Introduce Partial for TypedDict

USSX-Hares · February 6, 2024, 12:20pm

The Problem

TypedDicts are awesome when you are working with a data model you do not own (i.e., you received some JSON and are required to add/remove one specific field, preferably keeping the order of items). However, sometimes, you want to provide a patch only, or, in other words, partial dict. This would imply that ALL fields are NotRequired, even those marked with Required. TypeScript and some other languages have the Partial semantics.

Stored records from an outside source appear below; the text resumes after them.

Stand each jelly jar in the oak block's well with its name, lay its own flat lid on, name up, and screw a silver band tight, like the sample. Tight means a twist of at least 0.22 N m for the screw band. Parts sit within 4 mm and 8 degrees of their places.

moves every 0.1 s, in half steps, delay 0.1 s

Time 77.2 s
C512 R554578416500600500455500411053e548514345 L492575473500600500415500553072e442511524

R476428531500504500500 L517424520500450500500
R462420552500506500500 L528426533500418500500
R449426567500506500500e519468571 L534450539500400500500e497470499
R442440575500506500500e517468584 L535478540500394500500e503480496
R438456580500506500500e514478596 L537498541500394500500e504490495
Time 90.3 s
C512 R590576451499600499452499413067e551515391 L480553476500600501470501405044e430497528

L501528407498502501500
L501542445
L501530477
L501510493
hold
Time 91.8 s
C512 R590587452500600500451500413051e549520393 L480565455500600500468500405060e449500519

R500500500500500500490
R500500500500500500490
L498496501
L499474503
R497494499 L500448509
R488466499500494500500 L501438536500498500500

Also, this could be very helpful for the dataclasses, but I assume it is harder to implement.

Example

from typing_extensions import TypedDict

class Structure(TypedDict):
    x: int
    y: int

def apply_patch(data: Structure, patch: Partial[Structure]) -> Structure:
    ...
def common_of(*items: Structure) -> Partial[Structure]
    ....

apply_patch(Structure(x=1, y=2), { 'x': 3 })  # -> { 'x':3, 'y':2 }
common_of(Structure(x=1, y=2), Structure(x=1, y=3)) # -> { 'x': 1 }

Current Solution

Currently, there is no Partial semantics in the language.
There are two workarounds:

Use total=False. This would allow the creation of partial data but will do so in all cases, even if the complete data structure is required.
Use two different classes, one incomplete and one complete (complete derived from partial, or vice versa). This would require a ton of additional classes and sometimes would not be possible.

Similar

Topic in Help: Is it possible to add a type annotation for partial/not-total typeddicts?
Question in StackOverflow: type hinting - Python typehint subset(partial) of an TypedDict - Stack Overflow

Updates

Update 1

Code snippet changed: Foo → Structure (artifact of other code snippet)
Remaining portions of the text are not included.